IP is involved in practically all situations, from transatlantic cables to local offices. And because not everyone in the world is good, the passive risk of data flows being tapped has been relevant from the very start of digitalisation. Today you have to take another aspect of the problem just as seriously, namely the possibility of outsiders actively misusing IP to intervene in infrastructure data processes with dishonest intentions. The potential for cyber war is enormous. The ruinous attack on the infrastructure of an entire country is a case in point (Estonia in 2007). The most recent examples are the Stuxnet viruses and their progeny. As a result, the IP network itself is becoming a critical infrastructure in the context of infrastructure facilities.
The protection of critical infrastructures is a task that cannot be described in just a few pages.
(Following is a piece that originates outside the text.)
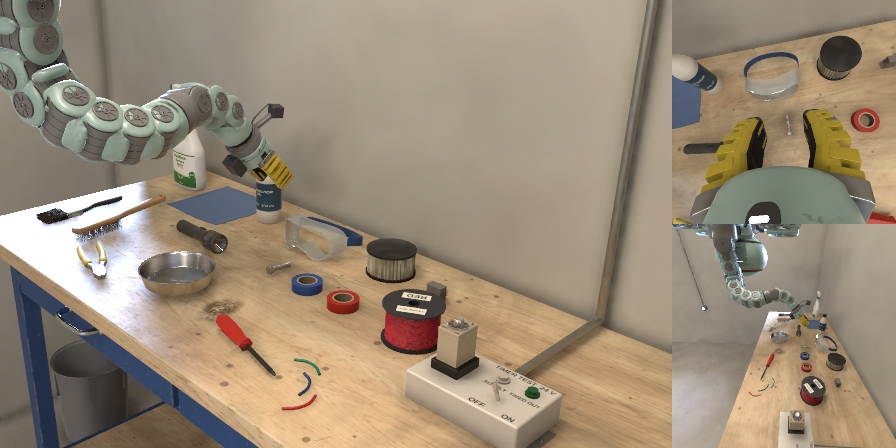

And corresponding projects must be planned and implemented using specialists, the approach Crypto AG has been taking for user projects in these areas for years. That is why we will confine ourselves here to describing several key criteria of security planning for ICT networking (within and/or between sectors).
The bottom line: critical infrastructures constitute the nerve centre of every society. You can hardly overdo efforts to ensure the security of these infrastructures.